Warmth spread under her fingertip. The scratched sorry softened, as if it had been holding its breath.

Piff sniffed. “It’s listening.”

Penny lifted her spoon. “Please,” she whispered, “will you help us open?”

The Great Door sighed—long and relieved.

Then it swung open, smoothly, gently, like it had been waiting for permission to stop hurting.

All the dragons bowed at once, like a field of teapots tipping.

Sir Basil beamed. “Marvelous!”

Penny blinked. “I didn’t push it.”

Piff grinned. “You didn’t force it. You mended it.”

The comma lanterns drifted again, airy and alive.

Sir Basil bowed. “Penny Griggs, thank you. Our welcome remains warm.”

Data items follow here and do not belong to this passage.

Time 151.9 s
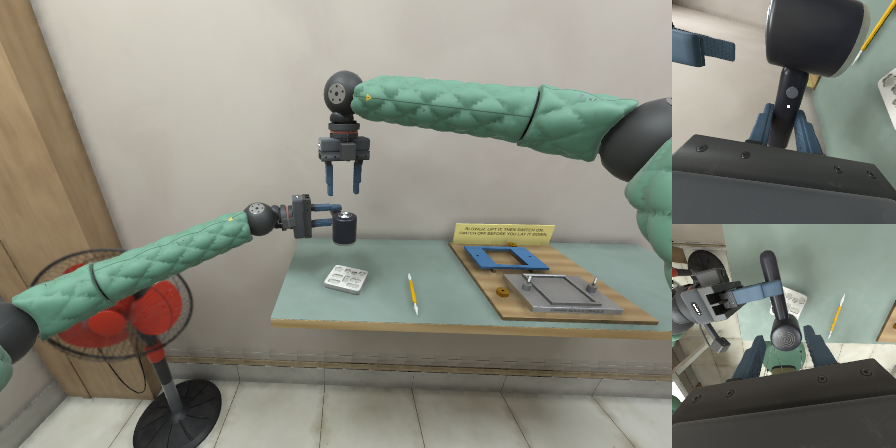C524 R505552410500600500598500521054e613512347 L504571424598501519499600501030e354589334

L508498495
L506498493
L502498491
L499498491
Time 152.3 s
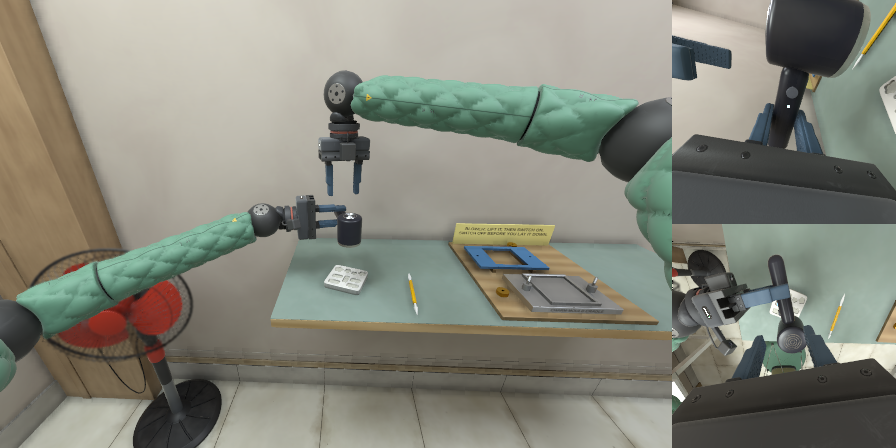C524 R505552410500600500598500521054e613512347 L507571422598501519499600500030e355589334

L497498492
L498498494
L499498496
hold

Warmness settled in Penny’s chest—not perfect, not shiny. More like a small ember that said, Try again.

“Can I go home?” she asked, suddenly missing her bed and Mom’s eyebrow signals.

“Of course,” Sir Basil said. “And thank you for practicing.”

Penny nodded. “Thank you,” she said. Then, after a beat, “please.

The air folded. The pillow-cloud gave another polite whoomph. Penny landed back on her carpet, spoon in hand.

Downstairs, Dad called, “Penny, can you bring your plate?”

Penny looked at the plain doorway. No carved words. No vines.

Still, she felt that warmed-up sorry like courage.

“Yes,” she called, carrying her plate carefully.

She paused—just long enough for her thoughts to catch up.

Please.

Mom’s eyebrows did a surprised up-up. Dad grinned like toast had told him a joke.

Penny smiled too.

Not because she was suddenly perfect.

Because somewhere under a lavender sky full of drifting commas, a door was still open—and she knew exactly which word could unstick a stuck heart.